One common Qwen failure looks like this in the server log:

```text
Jinja Exception: System message must be at the beginning.
```

This means the model template rejected Codex's message order. Fix by starting `llama-server` with `--chat-template chatml`, a compatible custom Jinja template, or a newer model/server template that accepts later system/developer messages.

Another common failure:

```text
'type' of tool must be 'function'
```

This means the local server rejected a non-function native tool type. `prodex super --url` disables the common non-function tools for this path, but custom Codex configs or older Prodex builds may still hit it.

## Troubleshooting

If Codex prints a generic high-demand or reconnect message while using a local server, inspect the local server log.

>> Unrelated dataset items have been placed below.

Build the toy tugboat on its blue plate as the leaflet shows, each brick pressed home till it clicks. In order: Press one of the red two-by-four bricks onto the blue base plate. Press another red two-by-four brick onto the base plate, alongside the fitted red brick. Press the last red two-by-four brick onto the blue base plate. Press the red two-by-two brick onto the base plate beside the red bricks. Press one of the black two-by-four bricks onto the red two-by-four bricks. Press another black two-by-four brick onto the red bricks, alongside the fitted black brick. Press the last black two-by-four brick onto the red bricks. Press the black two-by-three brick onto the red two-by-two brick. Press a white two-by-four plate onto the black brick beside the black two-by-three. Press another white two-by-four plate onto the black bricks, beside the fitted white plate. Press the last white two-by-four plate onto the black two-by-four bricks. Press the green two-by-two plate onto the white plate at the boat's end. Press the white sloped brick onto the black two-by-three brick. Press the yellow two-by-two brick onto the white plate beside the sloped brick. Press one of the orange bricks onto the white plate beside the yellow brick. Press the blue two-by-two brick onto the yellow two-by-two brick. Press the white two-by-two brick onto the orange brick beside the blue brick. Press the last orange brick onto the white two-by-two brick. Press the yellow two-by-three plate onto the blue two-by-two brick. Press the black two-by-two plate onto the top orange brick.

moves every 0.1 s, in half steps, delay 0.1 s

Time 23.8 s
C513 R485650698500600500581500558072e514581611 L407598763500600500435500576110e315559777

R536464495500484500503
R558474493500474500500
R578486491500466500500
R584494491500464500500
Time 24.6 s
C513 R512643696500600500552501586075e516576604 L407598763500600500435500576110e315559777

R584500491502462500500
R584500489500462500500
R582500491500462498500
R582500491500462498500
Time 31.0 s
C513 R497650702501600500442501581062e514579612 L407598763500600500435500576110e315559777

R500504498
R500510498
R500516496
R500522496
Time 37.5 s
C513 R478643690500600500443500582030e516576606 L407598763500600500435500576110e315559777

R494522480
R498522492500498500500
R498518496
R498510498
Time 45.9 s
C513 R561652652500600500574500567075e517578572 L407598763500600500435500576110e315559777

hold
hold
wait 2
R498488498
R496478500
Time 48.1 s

Codex may be translating a local `500` or parser error into a generic retry message.

If the server is slow on first request, that is normal. Large local models need to process the full Codex instruction and tool prompt, often several thousand tokens. Later requests may be faster if the server prompt cache is active.

If VRAM is exhausted:

```bash
PRODEX_LOCAL_GPU_LAYERS=20 ./your-local-server-wrapper
```

If Vulkan still fails while computing the first prompt:

```bash
PRODEX_LOCAL_BATCH=128 PRODEX_LOCAL_UBATCH=128 ./your-local-server-wrapper
```

If RAM or context memory is exhausted:

```bash
PRODEX_LOCAL_CONTEXT=16384 ./your-local-server-wrapper
```

If the model gives normal text but never uses tools:

- Verify `/v1/responses` receives a `tools` array
- Use a tool-capable chat template
- Try a smaller/faster model first to iterate on template behavior
- Keep `--reasoning off` if thought tags interfere with tool parsing

## What Local Mode Does Not Do

Local mode does not auto-rotate between Prodex profiles. There is no quota preflight, profile scoring, or OpenAI account fallback.

Local mode also does not make a weak local model behave like a hosted frontier coding model. The front end can expose tools, but the model still has to choose and format tool calls correctly.